OPEC members are countries, not companies, so they don’t look at the profitability of wells, they look at their revenue for a fiscal. Venezuela, which gets 96 percent of its dollar earnings from oil, loses $700 million a year for each $1-a-barrel price drop, according to state-run oil company Petroleos de Venezuela SA. Consequently the market is beginning to believe the country is likely to default on its foreign-currency bonds.
In Equador their Ministry forecasts show prices of $80 to $84 dollars will leave the government with a huge deficit of around 5% of GDP by 2015.

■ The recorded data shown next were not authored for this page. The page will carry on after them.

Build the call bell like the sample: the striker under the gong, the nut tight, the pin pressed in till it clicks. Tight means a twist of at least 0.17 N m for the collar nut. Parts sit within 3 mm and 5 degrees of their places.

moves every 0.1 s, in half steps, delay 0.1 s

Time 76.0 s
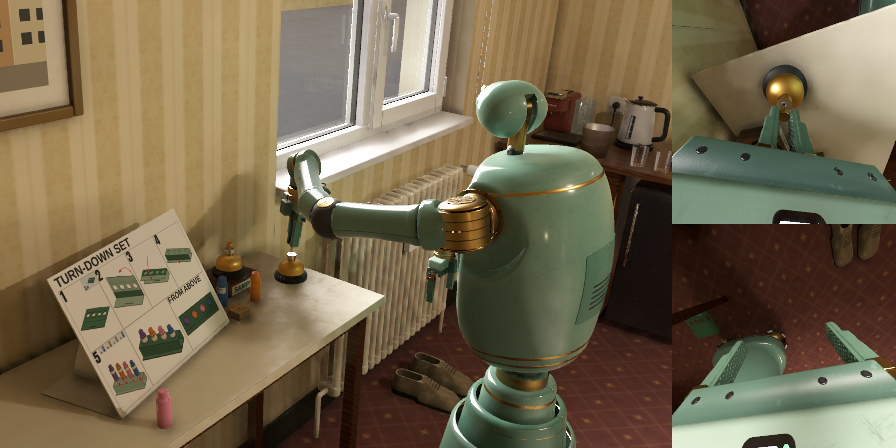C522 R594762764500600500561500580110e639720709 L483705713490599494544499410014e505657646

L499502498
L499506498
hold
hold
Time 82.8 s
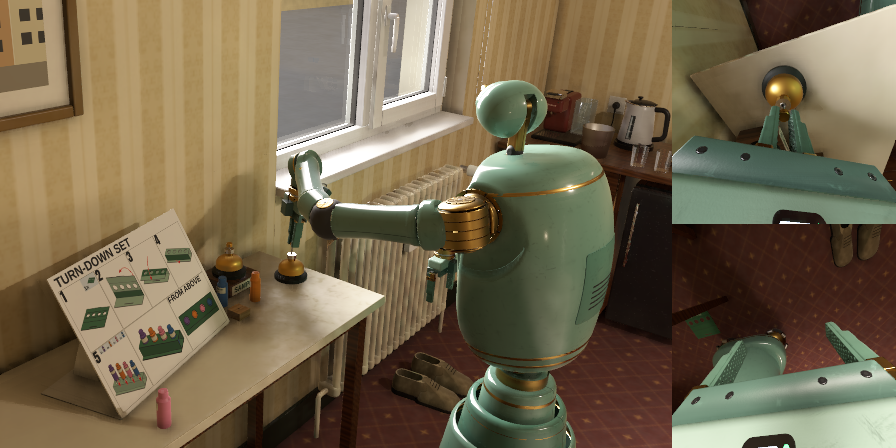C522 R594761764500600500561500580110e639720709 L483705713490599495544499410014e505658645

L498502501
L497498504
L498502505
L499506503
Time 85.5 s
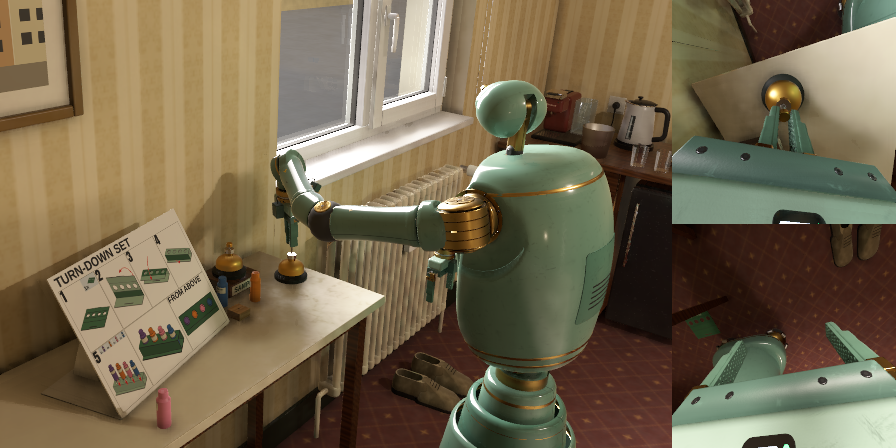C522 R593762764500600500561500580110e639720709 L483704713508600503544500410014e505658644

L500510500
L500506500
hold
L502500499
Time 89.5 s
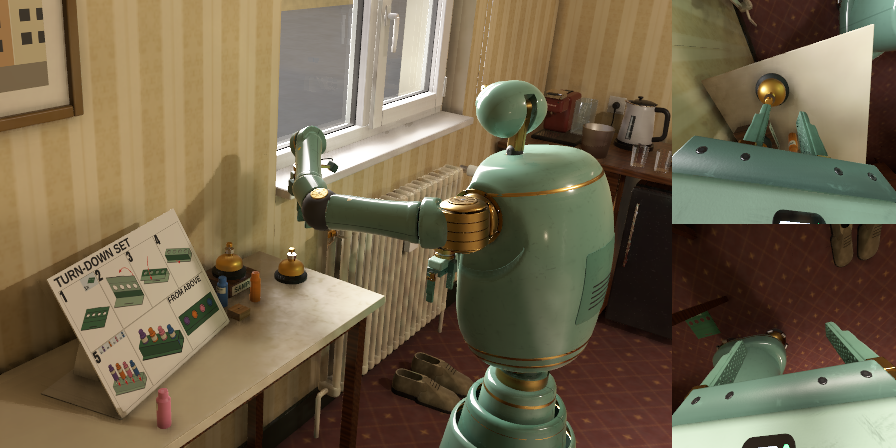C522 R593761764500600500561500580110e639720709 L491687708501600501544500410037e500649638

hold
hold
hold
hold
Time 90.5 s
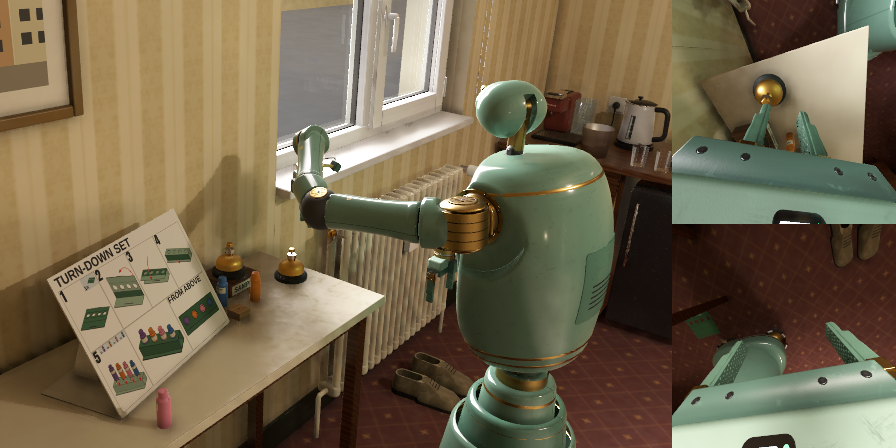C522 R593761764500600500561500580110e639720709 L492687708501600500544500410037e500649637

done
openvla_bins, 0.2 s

Nigeria needs a Brent price of $126 to balance its budget according to Deutsche Bank and in Iraq the government scrapped the 2014 budget because of political disputes and concerns over a deficit stemming from falling oil prices.
Iran’s revenue from crude sales, already curbed by U.S. and European sanctions, dropped 30 percent because of the recent price decline. Iran’s $400 billion economy shrank more than 7 percent over the past two years, according to the IMF. The country pumped 2.77 million barrels a day in October, down 23 percent since the start of 2012, according to data compiled by Bloomberg.
The Saudis can cover spending plans with Brent at $84 a barrel, according to the IMF. The kingdom could “weather even an extended downturn” below its break-even price,
Kuwait’s plans won’t be affected as long as the price is above $75, Oil Minister Ali Al-Omair said in October.
Qatar needn’t worry because it’s still the lowest-cost producer in the world, Qatar Petroleum International Chief Executive Officer Nasser al-Jaidah told reporters in Doha on Nov. 3. The countries that are going to struggle if prices remain low are Iran, Venezuela, Nigeria and Ecuador but there appears to be little sign of a rise in oil prices.